THOUGHTS ON AGING, TRUMP LOVERS AND JOHN LENNON

Short takes from a journey through a disorganized mind:

***

I just aged by 10 years overnight.

For some reason, people keep posting things on Facebook asking how old you would be if you reversed the two digits in your age. When I asked asked that yesterday, I could say 17.

As of today, it’s 27. Yikes!

***

If there’s one thing I will never understand, it’s people who have neutral feelings about Donald Trump.

Because if there’s one thing America’s favorite insurrectionist isn’t, it’s nondescript. I can understand the people who despise him and I can even understand the people who love him.

But I’ll never understand people who say their feeligs about him are “tepid,” and that he’s neither that bad or that good.

Oh well. We’re nearing the end of the countdown to Mencken’s 100 years.

***

I don’t want to get too obsessed with the aging thing. Yes, I’m turning 72 today, and it’s not a retirement thing. I’ve been “retired” since I was 58, so it’s nothing new to me.

But I have more and more friends and relatives who are younger than I am who are retired. That’s wherew it starts getting weird to me.

I’m not just retired, I’m tired.

***

I’ll give a SPOILER ALERT with this one.

One thing came into my mind after the 41st anniversary of John Lennon’s murder three days ago. In the wonderful movie “Yesterday” (2019), when something happens and a young musician realizes he is the only person in the world who remembers that the Beatles ever existed, he has a chance to meet an 80-year-old John Lennon.

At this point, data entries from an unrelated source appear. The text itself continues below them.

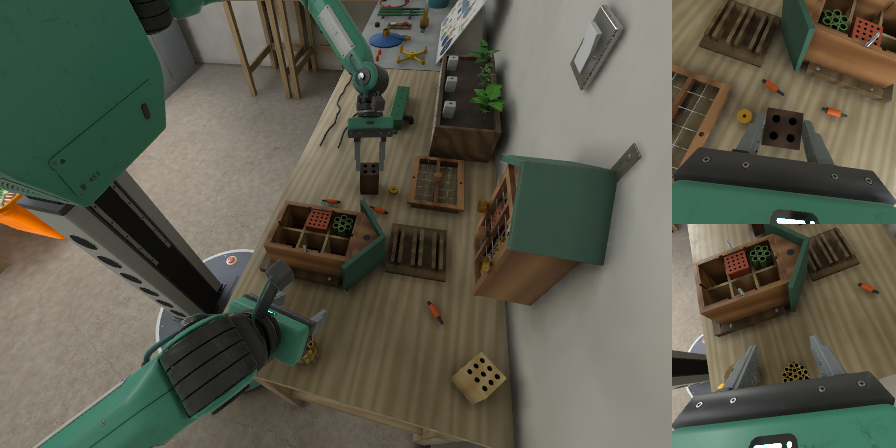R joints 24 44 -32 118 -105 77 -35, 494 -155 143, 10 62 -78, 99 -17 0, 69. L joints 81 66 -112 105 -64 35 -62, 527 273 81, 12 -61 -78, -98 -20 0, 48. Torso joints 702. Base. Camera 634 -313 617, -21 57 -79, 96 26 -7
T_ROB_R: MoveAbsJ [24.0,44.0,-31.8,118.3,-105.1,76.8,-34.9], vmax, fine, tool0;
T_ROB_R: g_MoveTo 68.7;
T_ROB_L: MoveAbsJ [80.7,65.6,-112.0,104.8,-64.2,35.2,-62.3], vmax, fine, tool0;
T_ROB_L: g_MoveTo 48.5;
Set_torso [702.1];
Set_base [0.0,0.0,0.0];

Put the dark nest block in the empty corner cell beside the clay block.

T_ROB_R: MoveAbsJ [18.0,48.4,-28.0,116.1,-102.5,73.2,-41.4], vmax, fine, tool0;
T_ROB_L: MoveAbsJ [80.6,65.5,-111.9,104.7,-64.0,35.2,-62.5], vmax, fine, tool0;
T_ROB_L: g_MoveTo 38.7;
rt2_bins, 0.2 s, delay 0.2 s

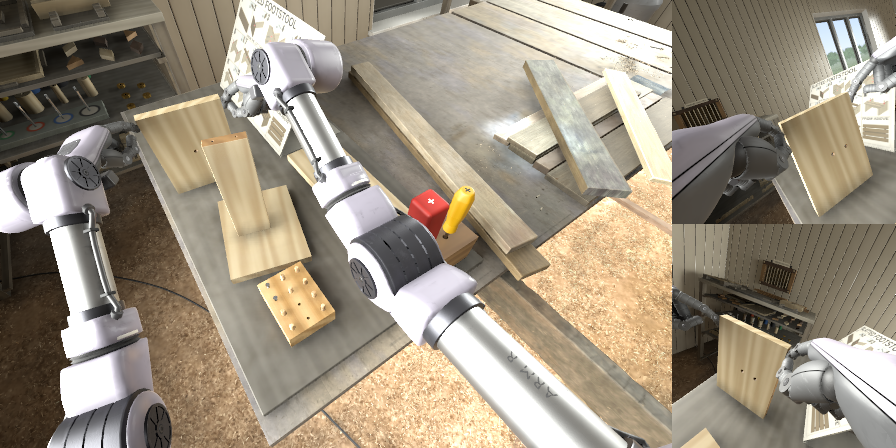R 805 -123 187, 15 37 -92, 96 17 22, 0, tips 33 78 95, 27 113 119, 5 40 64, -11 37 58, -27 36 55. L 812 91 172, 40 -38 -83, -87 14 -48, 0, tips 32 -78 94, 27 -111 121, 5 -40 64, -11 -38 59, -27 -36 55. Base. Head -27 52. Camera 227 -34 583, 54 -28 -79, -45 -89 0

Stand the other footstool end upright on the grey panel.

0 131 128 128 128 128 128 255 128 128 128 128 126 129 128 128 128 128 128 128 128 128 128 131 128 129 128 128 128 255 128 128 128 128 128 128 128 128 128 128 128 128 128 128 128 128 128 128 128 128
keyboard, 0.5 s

This Lennon was never a musician and was never famous, but our main character was just so happy that he got to live the second half of his life. Maybe the sweetest moment in a sweet movie.

John Lennon and Jack Malik in “Yesterday”

***

The picture at the beginning is of course the house I lived in from age 13 till I moved out to get married in my mid 20s.

When I was in Virginia last April for my mother’s funeral, I thought I was setting foot in the house for the last time. I got a few things that were mine and left, figuring the house would be sold this summer.

But we had some health setbacks that made it more difficult and it’s just now being turned over to a realtor (yes, I know realtors want the word capitalized). As it turns out, I’m going to Virginia one last time — basically for one day — to help get a few things cleared out.

It’s very strange. There are five of us now with our parents gone, and we’re spread out all over the country and maybe soon the world. The last time all five of us were together was May 2008 for our father’s funeral. The pandemic limited attendance at our mother’s funeral this year.

I have a feeling that if all five of us are in the same place at the same time again, I will be in a box.